One Head of Chambers understood that “the suggestion that she may have breached the Equalities Act is very serious, media PR fallout from this for our Chambers I don’t even want to think about.” However, the chambers seemed to have only considered the damage from Bailey’s unpopular tweets, and not considered whether their own stance could cause similar damage. 
This appears to have also been an issue in Meade’s case, where the tribunal stated “merely accepting at face value a complainant’s subjective perception of offence is not the appropriate test, but rather that an objective evaluation should be undertaken… the Second Respondent's failure to check if [the] complaint could be malicious, and not checking his previous social media history, is indicative of a lack of rigour in the investigation.” 
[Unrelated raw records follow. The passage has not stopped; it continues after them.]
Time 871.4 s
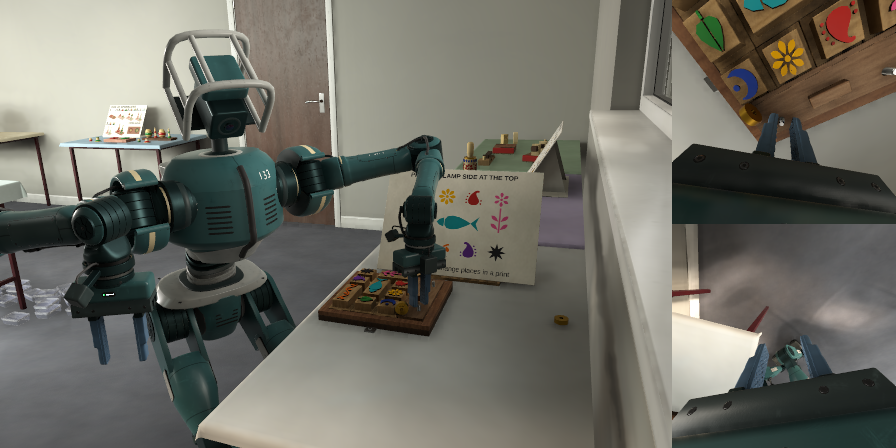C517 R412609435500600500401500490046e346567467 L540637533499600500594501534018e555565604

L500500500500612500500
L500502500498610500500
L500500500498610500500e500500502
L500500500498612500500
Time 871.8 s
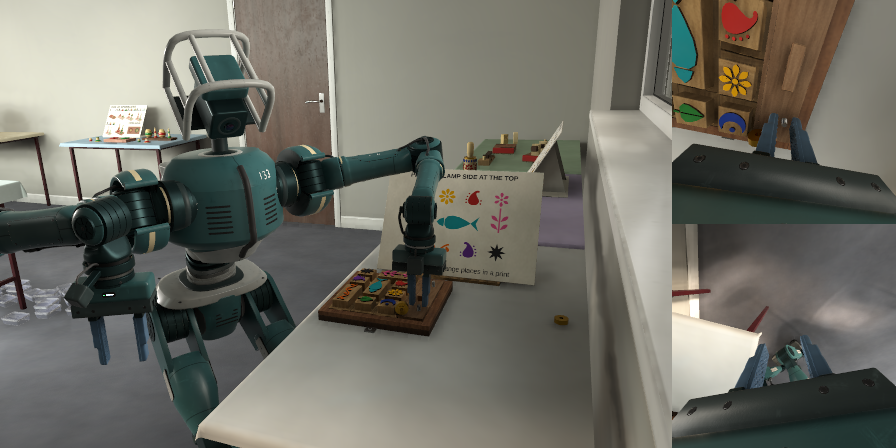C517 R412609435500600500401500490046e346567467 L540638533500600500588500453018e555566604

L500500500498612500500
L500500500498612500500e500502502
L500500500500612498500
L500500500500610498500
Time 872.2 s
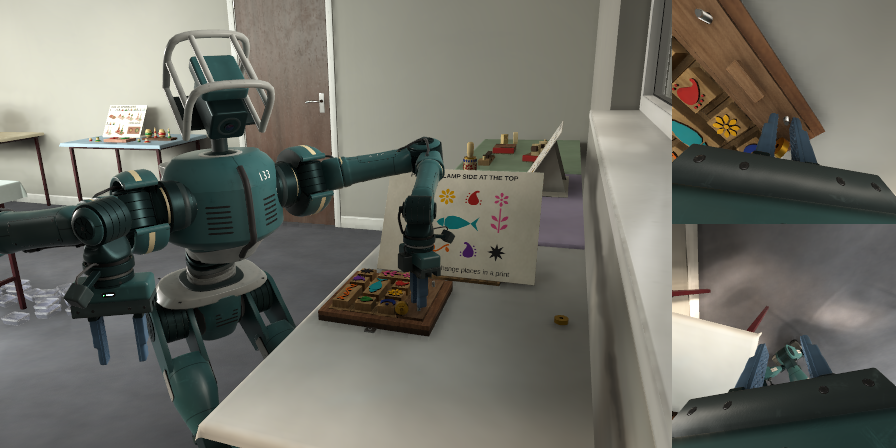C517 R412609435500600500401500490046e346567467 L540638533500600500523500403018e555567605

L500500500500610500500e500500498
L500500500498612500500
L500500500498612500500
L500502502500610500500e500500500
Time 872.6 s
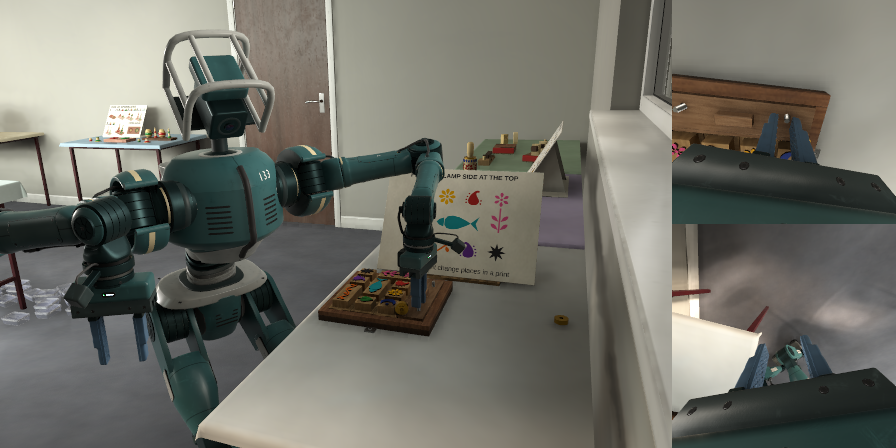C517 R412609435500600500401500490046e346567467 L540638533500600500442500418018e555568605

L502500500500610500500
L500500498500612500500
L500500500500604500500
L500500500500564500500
Businesses should take steps to prevent reputational damage before it happens, rather than wait for damage and take a high-handed approach. Garden Court Chamber had no social media policy at the time – had they implemented one, it may have gone some way to reducing the damage. It would at least have given them a starting point as to whether Ms Bailey’s tweets breached their policy. As an employer, you may be tempted to ban all employees from Twitter – that approach would certainly have avoided a lot of these disputes. However, policies that unduly prevent free speech could still cause problems. Instead consider measures to reduce the risk, such as asking employees not to list their workplace on non-work profiles, or not to use social media during work time or on work equipment. You might need to give extra thought to LinkedIn, which is specifically work focused. 
Policies must apply equally to all employees, beliefs and religions. Preventing employees from speaking only on certain issues, or from supporting one side of a debate, could be discriminatory against individuals who hold those beliefs. Policies should be clear that employees are entitled to their views but are encouraged to voice them respectfully and create a tolerant workplace. Lead by example in the way you communicate with your team. 
Take a balanced approach 
The tribunal in Meade’s case was clear that “we do not consider that the Respondents struck a fair balance between the Claimant’s right to freedom of expression and the interests of those who they perceived may be offended by her Facebook posts”. 
In Bailey's case, Garden Court Chambers were particularly influenced by their ongoing relationship with Stonewall and their reputation within LGBTQ communities. The employee who went on to lead the investigation felt that “given that we are Stonewall Diversity Champion, I do not think she should be maligning them.” Another person involved in the decision expressed concern that “Our reputation has taken a hammering from this community on Twitter … We are signed up Stonewall Diversity Champions with their logo on our website, and accreditation we signed up to as a Chambers.” 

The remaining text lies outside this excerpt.